« Dès son origine, la publicité a été la force motrice du système capitaliste. À l’époque précapitaliste, quand l’activité économique évoluait plus à l’horizontale qu’en courbe ascendante, les humains étaient habitués à travailler juste assez pour assurer leur survie quotidienne. L’épargne était pratiquement inexistante. La révolution industrielle a considérablement accru la production matérielle et augmenté les salaires. C’est pour s’assurer que ces revenus seraient rapidement dépensés dans la consommation des biens produits par les ouvriers que l’on a inventé la publicité. […]Dans le dictionnaire, la première définition de « consommer » était « gâcher, piller et épuiser ». Ce n’est que dans les années 1920, avec l’avènement de la publicité moderne, que la consommation a changé de visage : elle a cessé d’être un fléau pour devenir une aspiration sociale. Le secteur de la publicité a réorienté le psychisme populaire : évinçant la tradition ancestrale de frugalité, il a  prôné une nouvelle éthique qui valorisait la dépense et non l’économie. Consommer est devenu la preuve suprême de la réussite et l’essence même de la modernité.»
« […] la principale motivation humaine n’est pas le désir insatiable de biens matériels, comme voudraient nous le faire croire les économistes, mais bien la quête de sociabilité. Ce qui nous rend heureux, une fois satisfaites nos exigences minimales de confort matériel, c’est l’affection et la compagnie. Nous cherchons à nouer des liens affectifs, pas à posséder et à dévorer – et tout cela remet en cause les deux postulats directeurs de la science économique : les choses auxquelles nous aspirons le plus dans la vie sont rares et nos désirs sont illimités. En réalité, les choses auxquelles nous aspirons le plus ne sont pas rares, mais d’une abondance infinie : l’amour, l’acceptation et la reconnaissance de notre humanité. La publicité le comprend, même si les économistes ne le voient pas. On dépense chaque année des centaines de milliards de dollars pour faire appel dans les messages publicitaires à ces motivations profondes, et suggérer, en toute mauvaise foi, que la meilleure façon de les satisfaire est d’acheter, d’accumuler et de consommer davantage de biens matériels, alors qu’on sait très bien que ces désirs fabriqués nous éloignent en fait encore plus de notre quête de la communauté. Que le comportement humain changerait vite si la publicité disparaissait soudain de notre quotidien ! »

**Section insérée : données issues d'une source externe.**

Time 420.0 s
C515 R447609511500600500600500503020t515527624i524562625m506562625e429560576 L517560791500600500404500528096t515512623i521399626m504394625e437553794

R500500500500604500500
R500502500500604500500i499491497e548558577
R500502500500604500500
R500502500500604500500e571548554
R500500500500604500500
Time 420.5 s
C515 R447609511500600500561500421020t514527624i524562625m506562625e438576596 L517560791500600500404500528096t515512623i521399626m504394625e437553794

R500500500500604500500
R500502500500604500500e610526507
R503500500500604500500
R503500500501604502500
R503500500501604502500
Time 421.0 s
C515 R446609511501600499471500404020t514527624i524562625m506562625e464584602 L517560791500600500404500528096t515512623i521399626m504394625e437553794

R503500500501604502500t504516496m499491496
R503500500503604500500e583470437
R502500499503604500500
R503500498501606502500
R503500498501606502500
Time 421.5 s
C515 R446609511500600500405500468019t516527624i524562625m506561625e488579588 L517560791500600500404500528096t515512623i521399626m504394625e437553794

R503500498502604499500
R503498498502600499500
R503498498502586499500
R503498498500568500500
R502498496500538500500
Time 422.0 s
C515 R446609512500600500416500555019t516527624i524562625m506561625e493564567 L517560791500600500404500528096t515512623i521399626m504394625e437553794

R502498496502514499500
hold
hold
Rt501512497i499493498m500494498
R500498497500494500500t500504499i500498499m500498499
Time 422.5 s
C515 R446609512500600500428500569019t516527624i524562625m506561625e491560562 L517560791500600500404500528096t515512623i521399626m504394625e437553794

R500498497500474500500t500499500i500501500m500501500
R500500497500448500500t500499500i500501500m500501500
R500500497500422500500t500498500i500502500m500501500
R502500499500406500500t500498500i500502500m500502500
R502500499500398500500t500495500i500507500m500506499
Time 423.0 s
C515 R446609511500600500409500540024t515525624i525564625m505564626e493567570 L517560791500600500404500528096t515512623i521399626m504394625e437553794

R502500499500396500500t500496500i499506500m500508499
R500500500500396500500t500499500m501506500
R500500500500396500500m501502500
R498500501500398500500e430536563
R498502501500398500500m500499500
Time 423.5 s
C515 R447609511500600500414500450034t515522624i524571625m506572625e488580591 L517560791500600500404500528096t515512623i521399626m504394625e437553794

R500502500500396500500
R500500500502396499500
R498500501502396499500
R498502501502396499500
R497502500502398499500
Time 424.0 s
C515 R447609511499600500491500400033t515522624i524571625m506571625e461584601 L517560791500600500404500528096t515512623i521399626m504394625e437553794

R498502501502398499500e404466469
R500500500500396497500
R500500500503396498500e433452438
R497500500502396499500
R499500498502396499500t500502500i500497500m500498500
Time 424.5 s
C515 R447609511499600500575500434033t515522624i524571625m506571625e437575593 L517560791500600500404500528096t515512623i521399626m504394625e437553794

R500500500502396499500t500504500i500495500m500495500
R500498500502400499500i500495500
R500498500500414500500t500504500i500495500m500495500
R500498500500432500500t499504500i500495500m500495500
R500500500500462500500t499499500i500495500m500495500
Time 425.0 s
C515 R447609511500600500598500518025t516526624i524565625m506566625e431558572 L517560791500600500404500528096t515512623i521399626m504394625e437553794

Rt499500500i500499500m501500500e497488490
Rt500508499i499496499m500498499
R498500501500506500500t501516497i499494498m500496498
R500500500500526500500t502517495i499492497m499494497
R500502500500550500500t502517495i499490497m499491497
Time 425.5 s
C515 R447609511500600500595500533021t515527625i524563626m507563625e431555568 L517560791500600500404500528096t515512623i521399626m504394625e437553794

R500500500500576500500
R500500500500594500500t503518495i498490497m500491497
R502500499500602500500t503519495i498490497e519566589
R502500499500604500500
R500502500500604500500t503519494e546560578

Extrait de « La nouvelle société du coût marginal zéro » de Jeremy Rifkin

 

 « En toute sincérité, ne vous est-il jamais arrivé d'effectuer un achat sans trop savoir pourquoi: par exemple une automobile de telle marque plutôt que de telle autre ? Oui ? Alors vous vous rappelez peut-être que vous vous êtes efforcé aussitôt après de trouver des raisons qui attestaient du bien-fondé de votre achat. Et ces raisons où les avez-vous trouvées, sinon dans la publicité ? On peut à ce propos se demander si l'une des fonctions essentielles des images publicitaires, plutôt que d'appâter le client potentiel, ce que l'on proclame, ne serait pas de conforter les clients effectifs dans les comportements d'achat qu'ils ont déjà réalisés, ce qu'on ne dit pas. Si on ne le dit pas, c'est soit qu'on l'ignore, soit qu'on feint de l'ignorer, parce que le dire reviendrait à s'avouer que la qualité des produits ne suffit pas à entretenir leur consommation et conséquemment qu'il faut nourrir d'images celui qui vient d'acheter un produit donné, pour des raisons non maitrisées, afin qu'il persiste dans l'achat de ce produit. »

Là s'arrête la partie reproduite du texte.